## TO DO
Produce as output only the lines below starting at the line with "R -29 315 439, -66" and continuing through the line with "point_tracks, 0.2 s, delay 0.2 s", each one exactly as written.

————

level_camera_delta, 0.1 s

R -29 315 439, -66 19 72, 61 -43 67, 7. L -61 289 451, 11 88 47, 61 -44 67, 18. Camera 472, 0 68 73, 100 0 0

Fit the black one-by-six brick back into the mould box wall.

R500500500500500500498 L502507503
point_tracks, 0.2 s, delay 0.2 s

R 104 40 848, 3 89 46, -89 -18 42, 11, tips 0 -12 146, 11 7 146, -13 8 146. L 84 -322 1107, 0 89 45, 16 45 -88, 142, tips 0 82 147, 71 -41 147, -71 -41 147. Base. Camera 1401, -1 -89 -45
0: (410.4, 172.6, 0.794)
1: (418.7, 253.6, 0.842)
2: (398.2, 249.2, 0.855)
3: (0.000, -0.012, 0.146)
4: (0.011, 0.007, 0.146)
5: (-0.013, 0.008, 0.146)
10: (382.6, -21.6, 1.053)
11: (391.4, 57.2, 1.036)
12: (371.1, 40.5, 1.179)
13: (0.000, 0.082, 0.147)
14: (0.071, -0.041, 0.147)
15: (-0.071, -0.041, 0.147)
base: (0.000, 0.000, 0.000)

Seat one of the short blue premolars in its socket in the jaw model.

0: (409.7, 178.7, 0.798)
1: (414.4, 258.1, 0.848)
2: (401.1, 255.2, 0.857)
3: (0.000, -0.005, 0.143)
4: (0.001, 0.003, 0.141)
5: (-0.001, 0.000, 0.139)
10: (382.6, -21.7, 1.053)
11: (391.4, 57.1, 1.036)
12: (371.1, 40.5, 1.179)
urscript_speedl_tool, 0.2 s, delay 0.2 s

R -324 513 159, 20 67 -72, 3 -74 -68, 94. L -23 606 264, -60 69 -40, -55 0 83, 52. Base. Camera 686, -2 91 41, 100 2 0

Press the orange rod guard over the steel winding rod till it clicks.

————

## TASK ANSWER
R -29 315 439, -66 19 72, 61 -43 67, 7. L -61 289 451, 11 88 47, 61 -44 67, 18. Camera 472, 0 68 73, 100 0 0

Fit the black one-by-six brick back into the mould box wall.

R500500500500500500498 L502507503
point_tracks, 0.2 s, delay 0.2 s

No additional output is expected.